Bloomberg wrote that he will instead focus on his environmental initiative "Beyond Carbon."

"Now, I will take the next big steps," he wrote. "First, I will expand my support for the Beyond Coal campaign so that we can retire every single coal-fired power plant over the next 11 years. That's not a pipe dream. We can do it. And second, I will launch a new, even more ambitious phase of the campaign — Beyond Carbon: a grassroots effort to begin moving America as quickly as possible away from oil and gas and toward a 100 percent clean energy economy."

The billionnaire also writes that he will on gun control efforts as well, he wrote. 

Bloomberg has flirted with a presidential run before, but as an independent. He registered as a Democrat last fall and spent recent months courting primary voters as a political centrist.
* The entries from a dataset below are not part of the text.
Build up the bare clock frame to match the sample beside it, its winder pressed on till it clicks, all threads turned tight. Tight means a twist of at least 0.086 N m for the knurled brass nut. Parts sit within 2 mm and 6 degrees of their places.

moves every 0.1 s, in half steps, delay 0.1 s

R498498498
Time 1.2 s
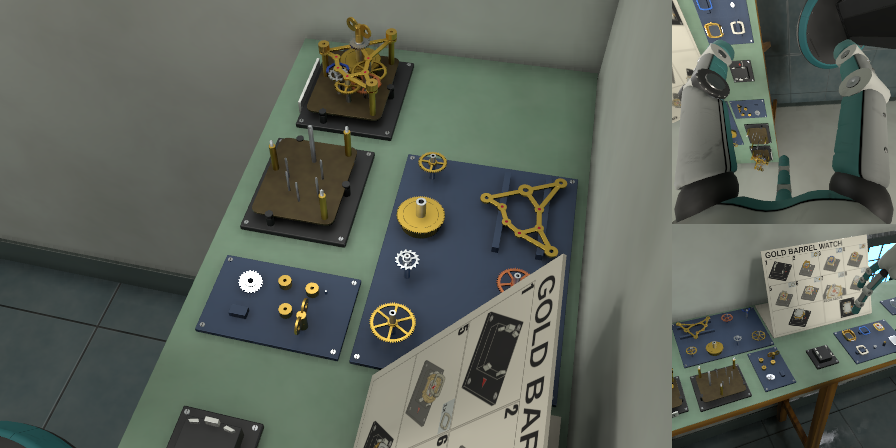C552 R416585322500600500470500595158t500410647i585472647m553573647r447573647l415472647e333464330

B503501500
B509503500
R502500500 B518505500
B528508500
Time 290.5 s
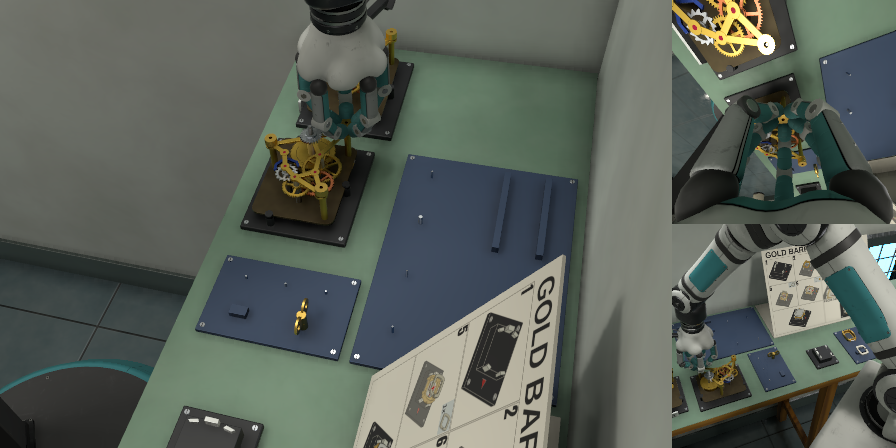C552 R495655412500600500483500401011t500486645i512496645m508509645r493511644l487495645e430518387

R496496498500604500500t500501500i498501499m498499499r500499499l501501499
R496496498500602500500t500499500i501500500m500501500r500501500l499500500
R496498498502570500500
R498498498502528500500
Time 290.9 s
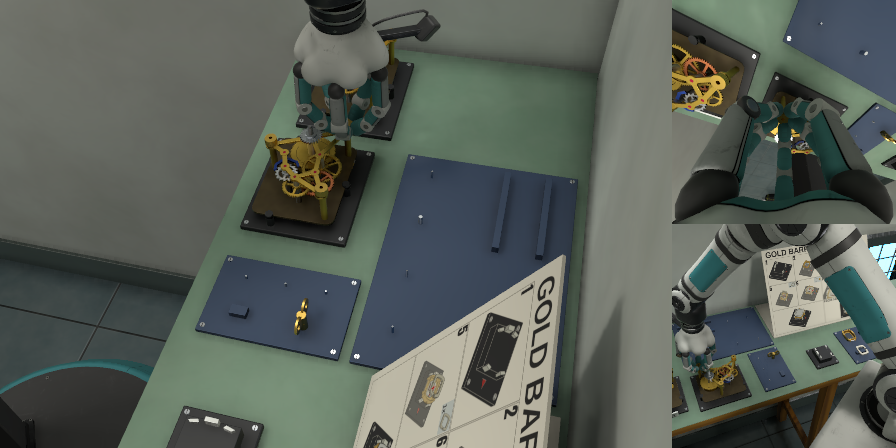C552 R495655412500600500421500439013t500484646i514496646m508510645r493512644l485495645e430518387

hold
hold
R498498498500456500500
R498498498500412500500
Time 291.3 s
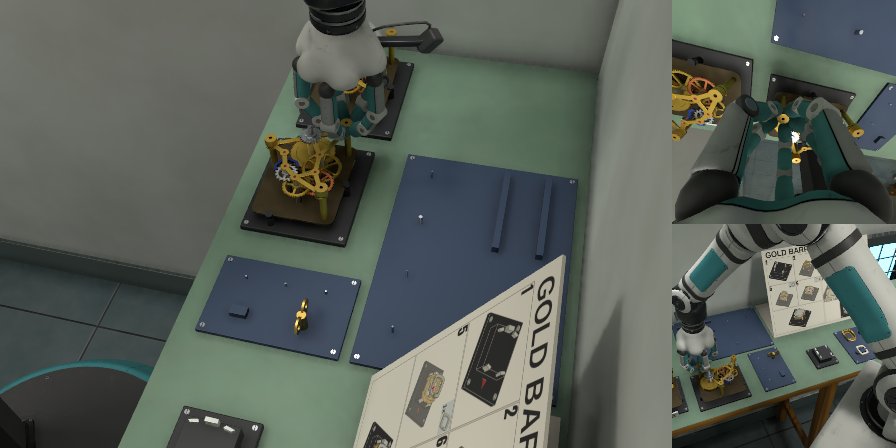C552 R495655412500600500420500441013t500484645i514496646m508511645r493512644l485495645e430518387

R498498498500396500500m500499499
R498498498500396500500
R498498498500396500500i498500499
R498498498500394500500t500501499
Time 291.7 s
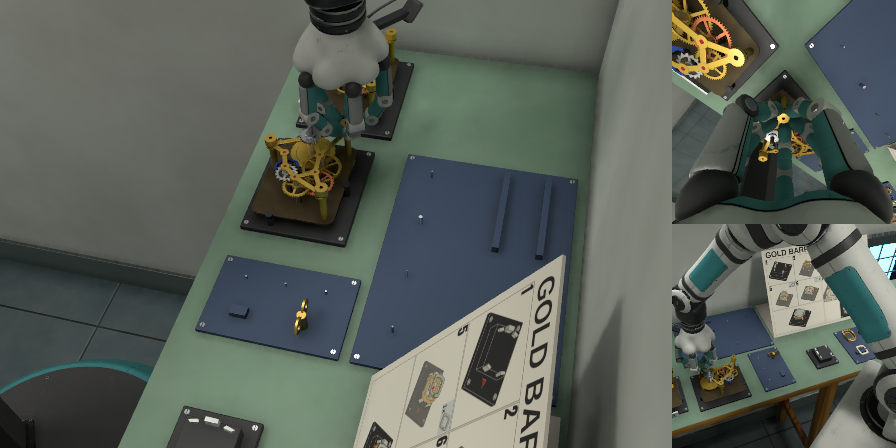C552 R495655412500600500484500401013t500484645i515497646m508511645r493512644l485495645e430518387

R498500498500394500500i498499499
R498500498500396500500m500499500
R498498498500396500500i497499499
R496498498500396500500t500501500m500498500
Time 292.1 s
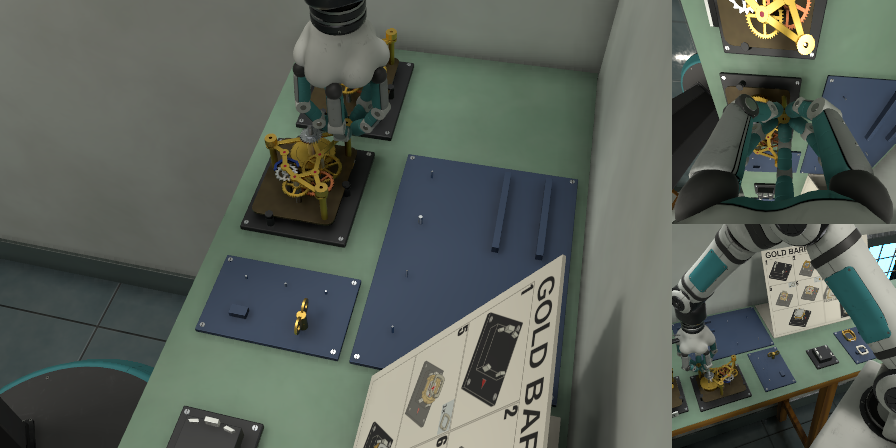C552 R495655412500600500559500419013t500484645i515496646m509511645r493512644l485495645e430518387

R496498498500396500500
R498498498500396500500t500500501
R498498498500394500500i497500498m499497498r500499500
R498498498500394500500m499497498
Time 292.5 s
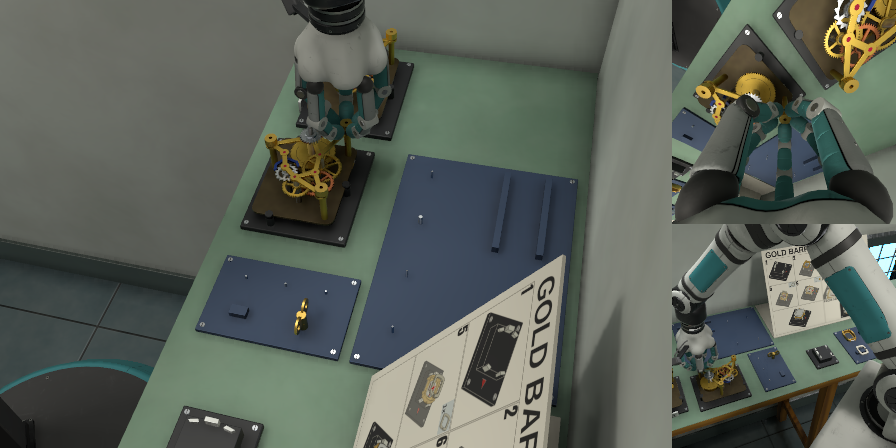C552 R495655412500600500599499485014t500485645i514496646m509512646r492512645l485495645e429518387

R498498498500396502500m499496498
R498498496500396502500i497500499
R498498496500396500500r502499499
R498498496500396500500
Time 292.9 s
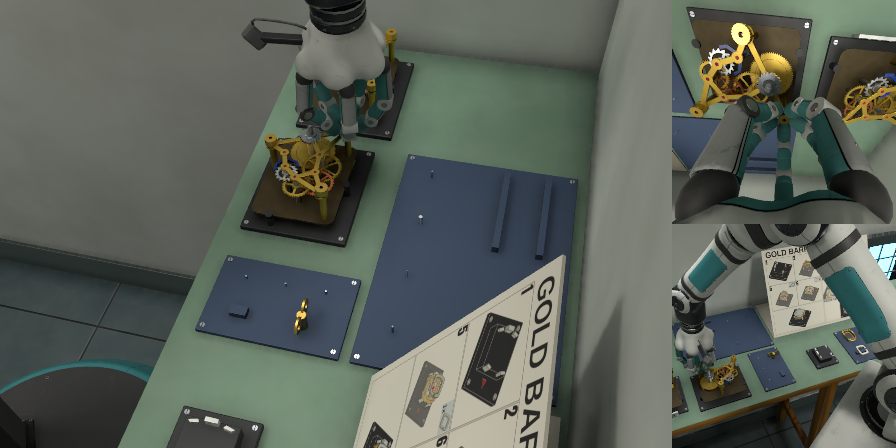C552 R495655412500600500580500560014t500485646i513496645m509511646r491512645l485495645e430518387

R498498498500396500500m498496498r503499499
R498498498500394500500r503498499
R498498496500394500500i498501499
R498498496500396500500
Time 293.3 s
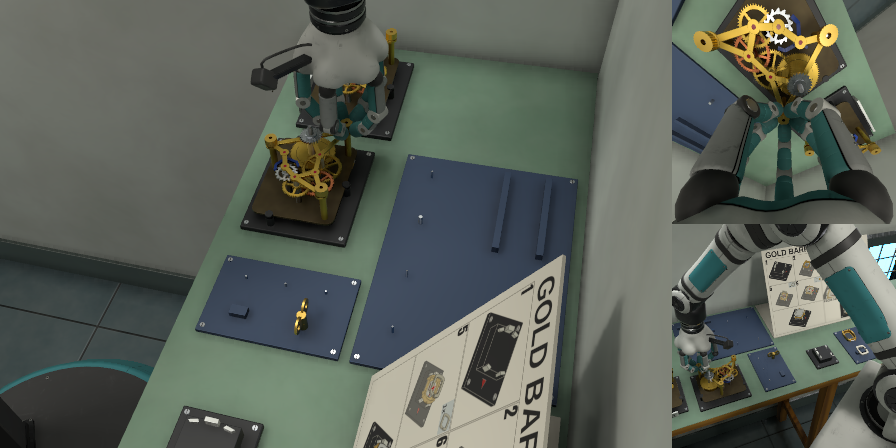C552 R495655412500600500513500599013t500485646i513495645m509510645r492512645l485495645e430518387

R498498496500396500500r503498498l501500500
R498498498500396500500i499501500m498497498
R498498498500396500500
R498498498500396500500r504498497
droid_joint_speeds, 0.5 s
But as an older white man with strong ties to Wall Street, he likely would have struggled to win over the Democratic Party's energized liberal base that's increasingly embracing diversity.

He encouraged Democrats to unify behind a nominee who could beat Trump, a not-so-subtle dig against candidates pushing the party to embrace liberal priorities such as "Medicare-for-all."

"It's essential that we nominate a Democrat who will be in the strongest position to defeat Donald Trump and bring our country back together," he wrote. "We cannot allow the primary process to drag the party to an extreme that would diminish our chances in the general election and translate into 'Four More Years.'"

Bloomberg invested more than $100 million to help Democrats in the 2018 midterm election; his team has quietly been preparing a data-driven effort to go much further in 2020. While the effort would have supported Bloomberg's presidential bid had he ran, it will now be used to help Democrats defeat Trump.